Иванов признавался, что слышать «звон тишины», осязать «святой безмолвия язык» он научился в раннем детстве, дважды запечатлев это «духовно определительное переживание» (I, 213) — в «Песнях из Лабиринта» (это стихи «о самом главном», говорил он О. А. Шор) и в поэме «Младенчество»: очень характерна эта грань — уже даже не членораздельности, но звучания как такового: «слышать я начал безмолвье». Этот звук — в отличие от слов, в отличие даже от самих издающих его предметов (если таковые вообще имеются) — не может быть неправилен — именно постольку, поскольку он нечленоразделен, почти «безмолвен». То упоение аллитерациями, о котором мы вели речь, — уже не чисто музыкальное, но еще не без остатка смысловое, — это своего рода цикадное стрекотание, прорывающее смысловую ткань, тот самый «безошибочный» шум, шелест — именно в него на самом деле и упирается, размыкается стих Иванова, а не в обессиленное «так» Анненского с многоточиями после него. И то же на грани зауми звучание привлекает его в без меры нанизываемых и все более экзотичных собственных именах: если ему нужен герой Троянской войны, то упомянет он Эвфорба (имя, которое и произносится-то с затруднением), а не Гектора или Париса.

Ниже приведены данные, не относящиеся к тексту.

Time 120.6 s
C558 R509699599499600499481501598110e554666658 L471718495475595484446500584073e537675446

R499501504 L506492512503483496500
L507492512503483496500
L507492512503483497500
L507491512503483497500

Кроме того, ведь, согласно имяславской доктрине, которой не чужд был и сам Иванов, имя, истинное Имя — тоже безошибочно: оно-то и есть в наибольшей степени, с наибольшим на то правом Истина, сама Истина, а не косвенное указание на нее. (Вот уже и об имени пошла речь: мы все ближе к началу.). Именно такой стих, как грозящее перейти в глоссолалию жадное изобилие собственных имен «Аттики и Галилеи», «людям темен, но богам внятен», это и есть, по Иванову, «заумная беседа с ангелами» (III, 651). Так что здесь не просто «излишняя ученость», не только невольное преодоление «предела сложности», за которым начинается футуристический смысловой распад, но и в основах самой поэтики и мировоззрения Иванова коренящееся стремление к безошибочности и предельной чистоте Единого.
Как и всякое, должно быть, слово, слово Иванова — да, даже такое самоуверенно громкогласное слово — в конце концов упирается в бормотание, умолкание, молчание — или же в Имя, которое тоже лишается смысла в повторе непрестанной «умной», (безмолвной) молитвы, становящейся воистину за-умной — в двадцатилетнее молчание с «гуторком» «Римского дневника» в конце — пусть оно и кажется на первый взгляд совсем иным, чем обеззвученный вздох Анненского: «знаешь что...».

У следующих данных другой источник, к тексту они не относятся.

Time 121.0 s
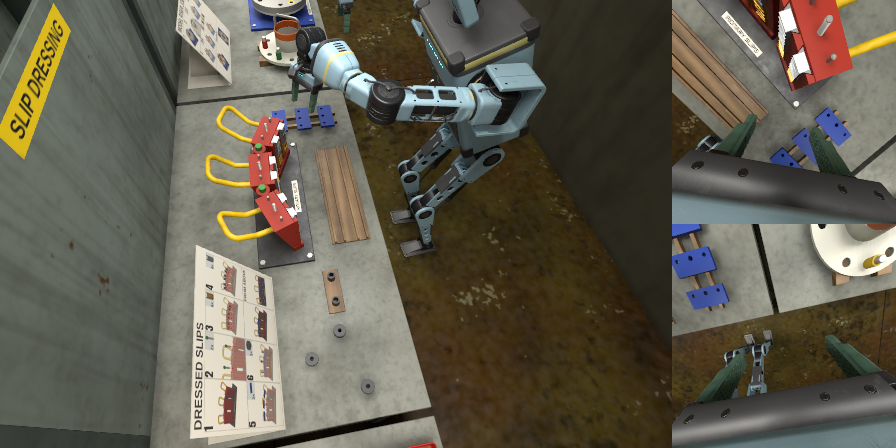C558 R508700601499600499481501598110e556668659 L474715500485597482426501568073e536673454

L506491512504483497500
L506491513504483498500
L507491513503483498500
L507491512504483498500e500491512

Но, резонный вопрос, при чем тут поэзия? Поэтический предмет возникает лишь в тексте, если возникает вообще; любые внеположные цели лишь способствуют обнаружению новых принципов его формирования, но сами лежат в иных сферах — философской, религиозной, оккультной. А как быть с самой поэзией, с самим поэтическим предметом, который, повторим, возникает лишь в тексте, лишь как переживание: ведь мы только что вынуждены были констатировать последовательное очищение слова Иванова от переживания, несущего в себе яд рефлексии. Казалось бы, стихи Иванова за вычетом явственного в них предвкушения, ожидания «основного перживания», тяги к нему — что, впрочем, не так уж мало — превращаются в весьма искусные прописи, в «отвлеченное упорство в ущерб чувству» (С. Маковский). Это не совсем так. Несмотря на недостигаемость в тексте переживания Всеединства, само чувство и понимание (и чувство этого понимания) целостности и единства мира Иванова, воспроизводимости всей этой целостности и единства каждым его малейшим фрагментом — и становится реальным, в тексте содержащимся коррелятом искомого трансцендентного переживания — переживания трансцендентного. (Текст, спасая поэзию, замещает нам Бога — конечно, против воли Иванова.) И одновременно, преодолевая жесткость, четкость и тотальность конструктивной продуманности его стиха, сам уровень сложности и сложной согласованности деталей оказывается таков, что переживание — а с ним и поэтический предмет, — переживание, столь осознанно и безжалостно изгоняемое, что даже «тоска» становится «термином», — восстает, возрождается как переживание мысли, переживание смысла, его самопорождения и саморасточения. В этом и состоит самая суть поэтического открытия Иванова, проложившего путь и Хлебникову, и Мандельштаму. Видимо, был нужен именно такой опыт, лабораторная работа своего рода, проводимая в условиях строжайшей стерильности, прискорбной для читателя, привыкшего к тому, что «литература есть нечто, от чего бьется сердце и горит голова» (С. А. Венгеров), но неизбежный, чтобы обнаружить и раскрепостить саму материю смысла.